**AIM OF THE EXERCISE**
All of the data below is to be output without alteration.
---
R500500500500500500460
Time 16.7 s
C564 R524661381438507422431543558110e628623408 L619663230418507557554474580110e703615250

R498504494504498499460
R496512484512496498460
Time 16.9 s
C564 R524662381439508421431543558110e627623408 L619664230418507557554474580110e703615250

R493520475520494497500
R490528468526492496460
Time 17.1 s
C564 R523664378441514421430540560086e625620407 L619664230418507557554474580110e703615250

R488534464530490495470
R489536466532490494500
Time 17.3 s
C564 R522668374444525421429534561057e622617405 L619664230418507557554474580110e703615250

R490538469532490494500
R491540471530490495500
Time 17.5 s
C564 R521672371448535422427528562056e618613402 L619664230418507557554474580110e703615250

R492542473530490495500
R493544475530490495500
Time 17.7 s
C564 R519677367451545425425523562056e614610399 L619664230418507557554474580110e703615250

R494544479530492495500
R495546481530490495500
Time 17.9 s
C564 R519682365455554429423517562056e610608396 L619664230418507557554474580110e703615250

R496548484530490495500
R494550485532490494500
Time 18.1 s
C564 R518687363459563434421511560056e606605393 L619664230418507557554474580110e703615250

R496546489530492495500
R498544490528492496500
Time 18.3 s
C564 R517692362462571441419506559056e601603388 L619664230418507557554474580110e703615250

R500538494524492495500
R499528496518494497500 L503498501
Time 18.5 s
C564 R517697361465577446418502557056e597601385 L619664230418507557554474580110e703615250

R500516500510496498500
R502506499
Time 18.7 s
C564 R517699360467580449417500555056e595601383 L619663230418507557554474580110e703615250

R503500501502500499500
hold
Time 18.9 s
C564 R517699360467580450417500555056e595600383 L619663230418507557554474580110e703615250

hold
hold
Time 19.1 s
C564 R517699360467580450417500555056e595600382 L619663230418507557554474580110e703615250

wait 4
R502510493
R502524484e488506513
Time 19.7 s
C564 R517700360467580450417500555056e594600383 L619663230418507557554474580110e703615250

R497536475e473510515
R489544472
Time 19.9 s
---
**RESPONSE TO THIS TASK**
R500500500500500500460
Time 16.7 s
C564 R524661381438507422431543558110e628623408 L619663230418507557554474580110e703615250

R498504494504498499460
R496512484512496498460
Time 16.9 s
C564 R524662381439508421431543558110e627623408 L619664230418507557554474580110e703615250

R493520475520494497500
R490528468526492496460
Time 17.1 s
C564 R523664378441514421430540560086e625620407 L619664230418507557554474580110e703615250

R488534464530490495470
R489536466532490494500
Time 17.3 s
C564 R522668374444525421429534561057e622617405 L619664230418507557554474580110e703615250

R490538469532490494500
R491540471530490495500
Time 17.5 s
C564 R521672371448535422427528562056e618613402 L619664230418507557554474580110e703615250

R492542473530490495500
R493544475530490495500
Time 17.7 s
C564 R519677367451545425425523562056e614610399 L619664230418507557554474580110e703615250

R494544479530492495500
R495546481530490495500
Time 17.9 s
C564 R519682365455554429423517562056e610608396 L619664230418507557554474580110e703615250

R496548484530490495500
R494550485532490494500
Time 18.1 s
C564 R518687363459563434421511560056e606605393 L619664230418507557554474580110e703615250

R496546489530492495500
R498544490528492496500
Time 18.3 s
C564 R517692362462571441419506559056e601603388 L619664230418507557554474580110e703615250

R500538494524492495500
R499528496518494497500 L503498501
Time 18.5 s
C564 R517697361465577446418502557056e597601385 L619664230418507557554474580110e703615250

R500516500510496498500
R502506499
Time 18.7 s
C564 R517699360467580449417500555056e595601383 L619663230418507557554474580110e703615250

R503500501502500499500
hold
Time 18.9 s
C564 R517699360467580450417500555056e595600383 L619663230418507557554474580110e703615250

hold
hold
Time 19.1 s
C564 R517699360467580450417500555056e595600382 L619663230418507557554474580110e703615250

wait 4
R502510493
R502524484e488506513
Time 19.7 s
C564 R517700360467580450417500555056e594600383 L619663230418507557554474580110e703615250

R497536475e473510515
R489544472
Time 19.9 s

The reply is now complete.